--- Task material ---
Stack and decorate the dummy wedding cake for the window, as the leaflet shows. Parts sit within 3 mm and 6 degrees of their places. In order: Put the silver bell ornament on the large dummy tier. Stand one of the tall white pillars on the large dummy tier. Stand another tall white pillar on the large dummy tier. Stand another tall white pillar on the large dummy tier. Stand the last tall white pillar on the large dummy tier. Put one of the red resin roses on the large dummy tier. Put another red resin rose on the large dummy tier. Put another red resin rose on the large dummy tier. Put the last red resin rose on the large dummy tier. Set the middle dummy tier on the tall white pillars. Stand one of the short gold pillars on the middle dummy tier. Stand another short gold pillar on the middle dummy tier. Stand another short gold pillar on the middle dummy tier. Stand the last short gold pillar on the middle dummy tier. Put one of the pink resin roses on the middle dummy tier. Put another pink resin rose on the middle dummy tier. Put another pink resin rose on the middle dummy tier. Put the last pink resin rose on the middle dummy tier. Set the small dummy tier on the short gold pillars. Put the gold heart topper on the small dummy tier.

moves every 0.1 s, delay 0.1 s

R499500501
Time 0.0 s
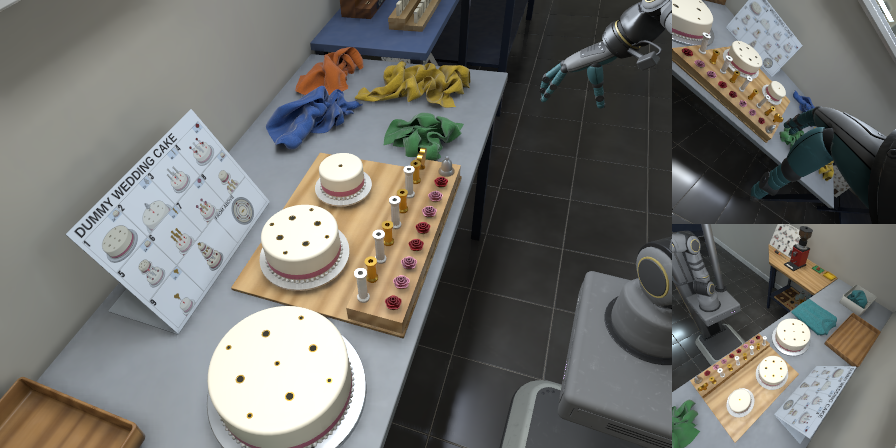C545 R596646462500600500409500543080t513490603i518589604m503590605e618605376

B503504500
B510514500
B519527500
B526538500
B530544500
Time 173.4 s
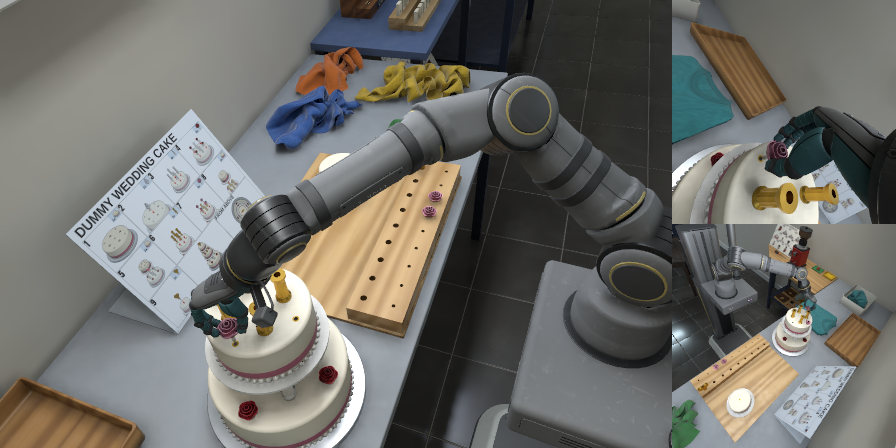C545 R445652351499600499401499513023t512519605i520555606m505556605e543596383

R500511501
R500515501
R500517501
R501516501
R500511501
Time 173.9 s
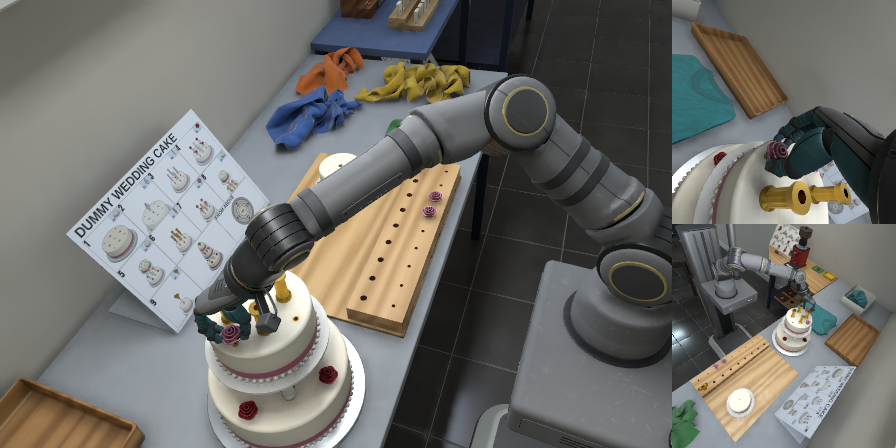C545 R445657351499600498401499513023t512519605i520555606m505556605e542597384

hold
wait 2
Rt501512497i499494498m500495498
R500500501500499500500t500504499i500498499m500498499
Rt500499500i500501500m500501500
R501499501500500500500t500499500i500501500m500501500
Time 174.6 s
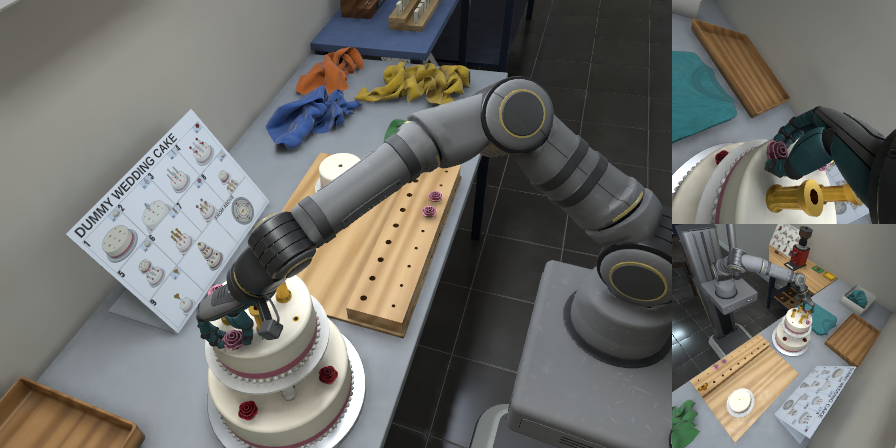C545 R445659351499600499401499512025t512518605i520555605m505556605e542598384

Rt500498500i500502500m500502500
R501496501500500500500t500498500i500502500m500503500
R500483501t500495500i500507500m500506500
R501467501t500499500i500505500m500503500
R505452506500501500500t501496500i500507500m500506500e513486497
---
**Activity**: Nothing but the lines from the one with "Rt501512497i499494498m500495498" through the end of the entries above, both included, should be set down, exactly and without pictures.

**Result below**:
Rt501512497i499494498m500495498
R500500501500499500500t500504499i500498499m500498499
Rt500499500i500501500m500501500
R501499501500500500500t500499500i500501500m500501500
Time 174.6 s
C545 R445659351499600499401499512025t512518605i520555605m505556605e542598384

Rt500498500i500502500m500502500
R501496501500500500500t500498500i500502500m500503500
R500483501t500495500i500507500m500506500
R501467501t500499500i500505500m500503500
R505452506500501500500t501496500i500507500m500506500e513486497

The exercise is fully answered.